2024-01-01 Thread Paul Rogers
Hi All,

My two cents on Charles' other points: about Drill's use with Mongo or
Druid. If this is common, we might want to put more effort into the
integrations above the level of the reader. I'm most familiar with Druid,
so let's use that as an example.

Druid provides a SQL interface, so it is convenient to forward Drill
queries to Druid as SQL. But, Druid has a very limited distribution
architecture: it is two-level: the coordinator and the data nodes. This
means we've got, say, 10 Drill nodes, that pick one Drill node to be the
reader that talks to the one Druid coordinator, that then talks to, say, 20
data nodes. This is clearly a bottleneck, and will never perform anywhere
near what Druid's native UI can do.

So, a better approach is to bypass Druid SQL and use Druid native queries.
Bypass the coordinator and talk directly to the data nodes. Now, we have
our 10 Drill nodes each talking to two Druid data nodes, providing a
parallelism far better than Druid itself provides. Drill's distributed
sort, join and windowing functionality is far more scalable than Druid's
only single-node functionality.

Druid is optimized for small, simple queries that power dashboards. Druid
frowns on "BI" use cases that touch large chunks of data. In Druid, the
coordinator is the bottleneck: BI queries against the coordinator kill
dashboard SLAs. With the above setup, Drill would provide a wonderful,
scalable BI solution for Druid that does not degrade the system because
Drill would no longer put load on Druid's weak link: the coordinator node.

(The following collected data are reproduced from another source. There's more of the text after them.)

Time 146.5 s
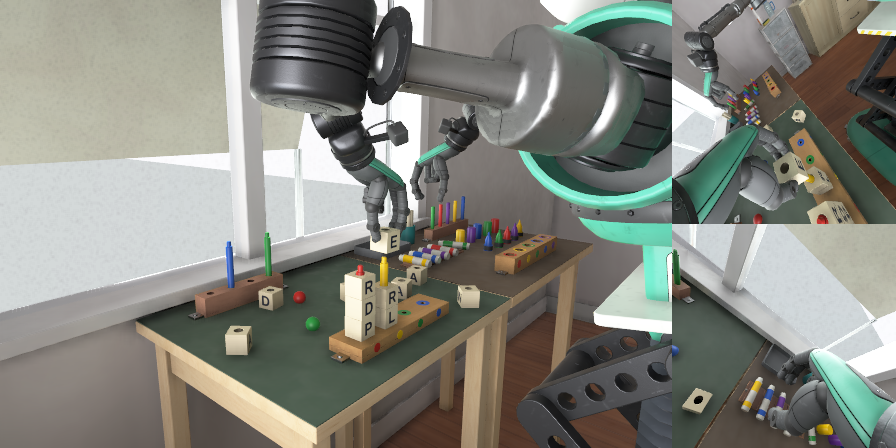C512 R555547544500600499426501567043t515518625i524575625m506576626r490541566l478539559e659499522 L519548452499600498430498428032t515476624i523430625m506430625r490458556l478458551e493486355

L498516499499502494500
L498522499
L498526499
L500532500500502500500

Mongo is also distributed. Does it have the same potential to use Drill to
distribute work to avoid a similar bottleneck?

To give MapR some credit, MapR-DB had a client that allowed distributed
queries. The Drill integration with MapR-DB was supposed to use an approach
similar to the one outlined above for Druid.

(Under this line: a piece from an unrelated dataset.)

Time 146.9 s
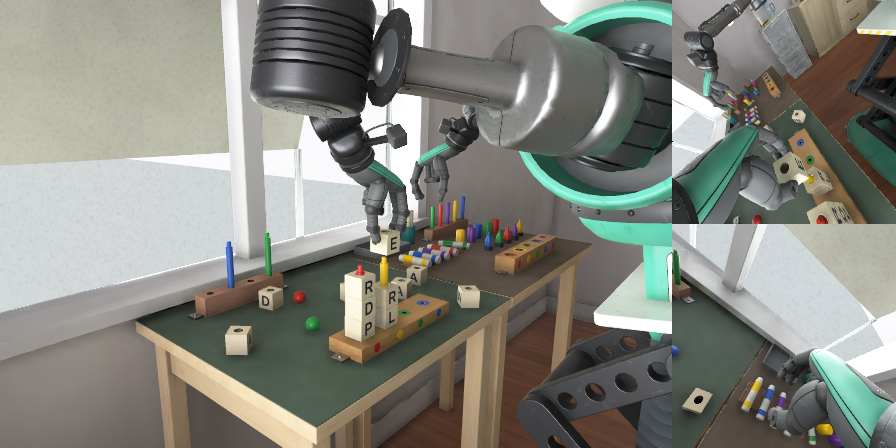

Alas, the above trick won't work for a traditional DBMS using JDBC.
However, if the DB is sharded, then, with the right metadata, Drill could
distribute queries to the shards so the DB's own query system doesn't have
to.

So there you have it, a fun weekend project for someone familiar with the
details of a particular distributed DB.

Thanks,

- Paul


On Mon, Jan 1, 2024 at 7:17 AM Charles Givre  wrote:

> To continue the thread hijacking
>
> I'd agree with what James is saying.  What if we were to create a docker
> container (or some sort of package) that included Drill, Superset and all
> associated configuration stuff so that a user could just run a docker
> command and have a fully functional Drill instance set up with Superset?
>
> Regarding the JSON, for a while we were working on updating all the
> plugins to use EVF2.  From my recollection, we got all the formats
> converted except for parquet (major project) and HDF5 (PR pending:
> https://github.com/apache/drill/pull/2515).  We had also started working
> on removing the old JSON reader, however, there were a few places it reared
> its head:
> 1.  The Druid plugin.  I wrote a draft PR that is pending to swap it out
> for the EVF JSON reader but haven't touched it in a really long time. (
> https://github.com/apache/drill/pull/2657)
> 2.  The Mongo plugin:  No work there...
> 3.  The conversion UDFs.   Work started.  (
> https://github.com/apache/drill/pull/2567)
>
> In any event, given the interest in Mongo/Drill, it might be worthwhile to
> take a look at the Mongo plugin to see what it would take to swap out the
> old JSON reader for the EVF one.
> Regarding unprojected columns, if that's the holdup, I'd say scrap that
> feature for complex data types.
>
> What do you think?
>
>
> > On Jan 1, 2024, at 07:57, James Turton  wrote:
> >
> > P.P.S. since I'm spamming this thread today. With
> >
> > > this suggests to me that we should keep putting effort into: embedded
> Drill, Windows support, rapid installation and setup, low "time to insight".
> >
> > I'm not going so far as to suggest that Drill be thought of as desktop
> software, rather that ad hoc Drill deployments working on small (Gb) to big
> (Tb) data may be as, or more, important than long lived, heavily
> integrated, professionally managed deployments working on really Big data
> (Pb). Perhaps the last category belongs almost entirely to BigQuery,
> Athena, Snowflake and the like nowadays anyway.
> >
> > I still think a cluster is the often the most effective way to deploy
> Drill so the question contemplated is really "Can we make it faster and
> easier to spin up a cluster (and embedded Drill), connect to data sources
> and start running (successful) queries"?
> >
> > On 2024/01/01 07:33, James Turton wrote:
> >> P.S. I also have an admittedly vague idea about deprecating the UNION
> data type, which still breaks things in many operators, in favour of a
> different approach where we kick any invalid data encountered while loading
> column FOO out to a generated _FOO_EXCEPTIONS VARCHAR (or VARBINARY, though
> binary data formats tend not to be 

Re: Next Version

2024-01-01 Thread Paul Rogers
Hi All,

Thanks for the insight into current Drill usage.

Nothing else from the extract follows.